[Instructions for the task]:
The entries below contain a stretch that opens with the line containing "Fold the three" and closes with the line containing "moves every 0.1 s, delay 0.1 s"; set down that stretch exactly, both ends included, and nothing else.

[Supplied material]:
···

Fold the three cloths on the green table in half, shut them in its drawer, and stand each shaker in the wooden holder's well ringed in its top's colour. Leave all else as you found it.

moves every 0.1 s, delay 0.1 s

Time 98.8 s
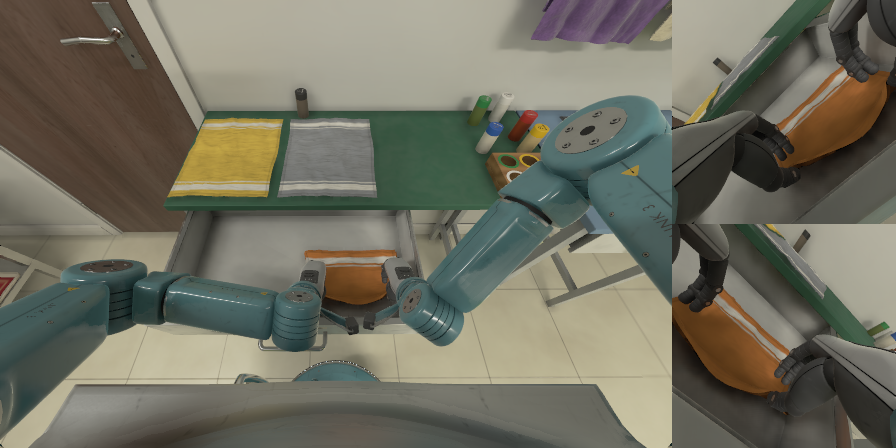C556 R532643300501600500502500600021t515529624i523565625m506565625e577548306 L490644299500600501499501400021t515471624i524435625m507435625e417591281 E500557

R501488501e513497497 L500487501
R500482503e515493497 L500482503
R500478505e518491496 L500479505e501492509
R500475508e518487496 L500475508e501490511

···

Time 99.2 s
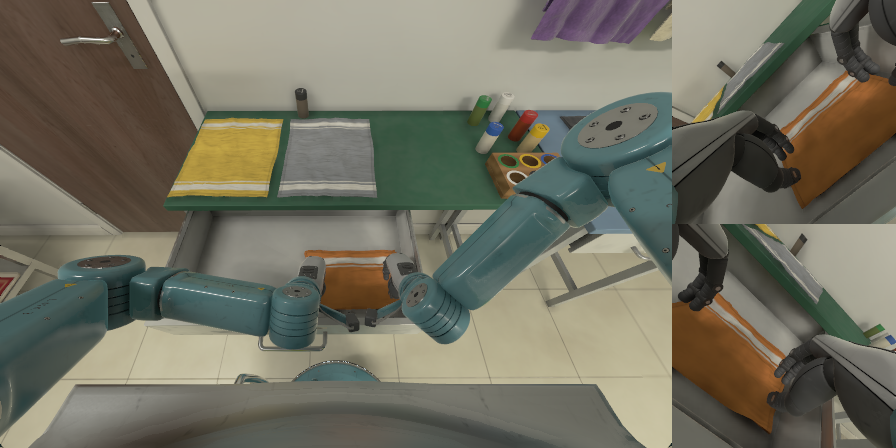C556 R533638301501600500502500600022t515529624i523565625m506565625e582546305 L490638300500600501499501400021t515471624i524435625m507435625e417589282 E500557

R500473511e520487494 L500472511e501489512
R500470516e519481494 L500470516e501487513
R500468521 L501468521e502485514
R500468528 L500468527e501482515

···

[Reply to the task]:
Fold the three cloths on the green table in half, shut them in its drawer, and stand each shaker in the wooden holder's well ringed in its top's colour. Leave all else as you found it.

moves every 0.1 s, delay 0.1 s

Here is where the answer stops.